There are people who argue that privacy would help us make our data more scarce. And then actually those companies would benefit, they would actually be able to sell it for more because they would be the only one that had it.

There’s also the fact that they’re going to be people who will pay for privacy, and it might just become a luxury good. Where some people will buy their way out of it. And that might be an unfair situation societally, in the sense that some people will have this protection that some people won’t. And I’m not sure where the market will go, but I suspect that we will see a rise in maybe both these markets.

Do you think privacy legislation is something we should be pushing for, or is it too mired in lobbying?

I found 250 data brokers who had information about me; only like a dozen would even let me see the data. And I think that’s unfair…. Isn’t that the whole point of big data that we’re going to be able to learn from all this stuff? But I’m the only one not learning anything about myself.

So, we’re the only Western country, one of the only ones, that doesn’t have a baseline privacy law that gives people access to the data that being held about them, gives the right often to correct that data if it’s wrong, and sometimes the right to delete it.

I think that baseline level of privacy is something that most Western nations have agreed on. And I would like to see that here, because I actually just want my data.

You talk a little bit about “sousveillance,” which is, I guess, using surveillance tools in a sort of democratic way.

There’s an idea that’s actually very popular in Silicon Valley that yes, there’s a lot of surveillance going on, but we as citizens and consumers also have incredible tools to, quote, watch the watchers.

David Brin, in his book The Transparent Society — written almost 15 years ago but totally prescient — said this was the only way that this coming surveillance state will be tolerable. That we can build this sort of system where we control the cameras, meaning we the citizens.

So his idea was a city where there’s a camera on every corner, but you could log on to your home computer, and get access that feed, and you could watch your kid walking home at night.

That is a lovely vision, however, that is just very far from the reality we are facing, which is that we don’t control the cameras.

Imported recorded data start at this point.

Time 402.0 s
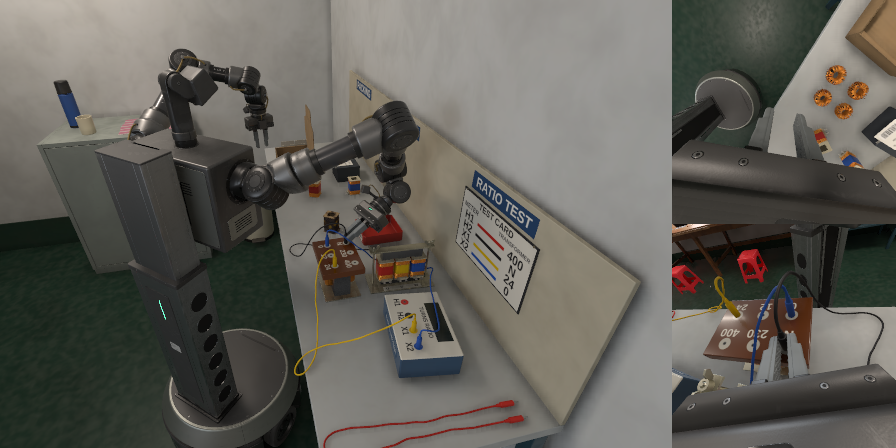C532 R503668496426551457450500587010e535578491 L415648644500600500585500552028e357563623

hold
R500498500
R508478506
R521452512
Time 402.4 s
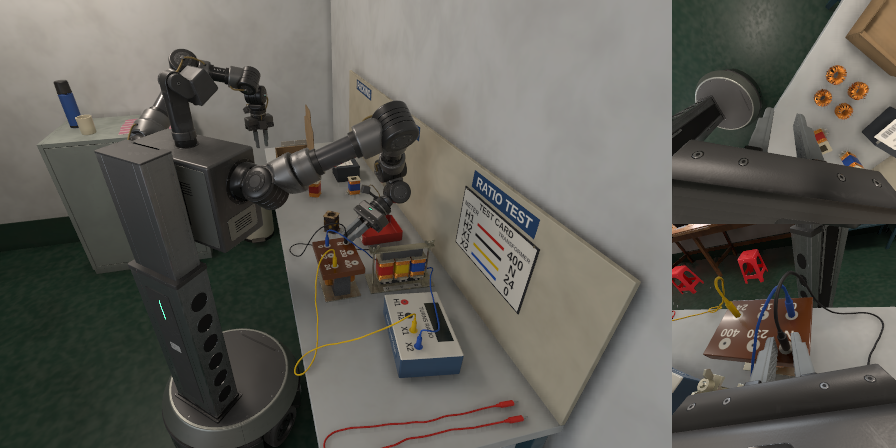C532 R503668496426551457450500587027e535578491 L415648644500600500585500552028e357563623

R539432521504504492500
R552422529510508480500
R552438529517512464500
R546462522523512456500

So you’ve had this year of trying all these of trying all these privacy tools. Talking with other people about this, have they been like, “oh that’s interesting” or “oh, I would never want to bother to do that”?

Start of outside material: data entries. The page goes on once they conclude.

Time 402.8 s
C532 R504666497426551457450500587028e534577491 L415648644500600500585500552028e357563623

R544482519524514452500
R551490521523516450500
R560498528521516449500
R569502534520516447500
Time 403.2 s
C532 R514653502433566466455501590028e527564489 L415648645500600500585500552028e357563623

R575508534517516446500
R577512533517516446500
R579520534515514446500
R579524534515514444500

My hope in actually going in to write this book was that people would read it and think, “Yeah that one’s a little crazy, but I think I could do that.” I wanted to present people the whole range of things you could do, and then people could decide which thing might make sense for them.

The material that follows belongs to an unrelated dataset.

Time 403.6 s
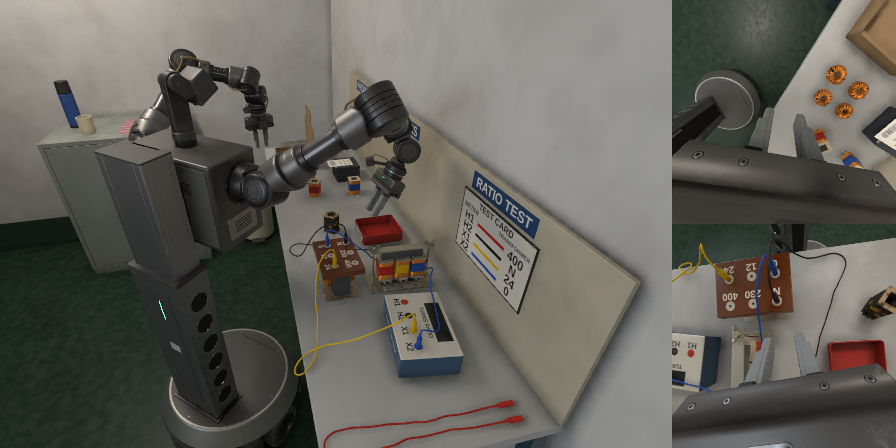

I think everyone could pick one thing that they might like, and some people might pick nothing. They might say, “You know what, I’m not going to do any of this.”

But in the end I think we’re all going to have to do some of it because we are going to have just become more tech literate. The threats aren’t going away. There are criminal hackers trying to get into your machine. There are other countries trying to wage cyber war, so in fact we are all going to have to learn to be a little bit better defended.

So I feel like, we might as well start now.

After reading this book and talking to Angwin, I have changed zero things about my privacy online. I have thought about making changes quite a lot, and I recognize it’s a problem. I don’t think data should be freely given, and many of the Angwin’s tips are fairly painless. I even think rolling dice to come up with passwords sounds fun, because aren’t we all nine years old?

But. Perhaps these are changes we don’t make instantly. The consequences of data collection, after all, are usually invisible — until they’re suddenly not. Or maybe I’m like a guy Angwin quotes in the book, who likes the idea of our online trash littering time forever. What kind of surveillance excuser are you?

Tim Williams is a community moderator for the New York Times. He did not even realize when pitching this interview that this book was published by Times Books, an imprint run by the paper and distributed and managed by Henry Holt. This transcript has been condensed and edited.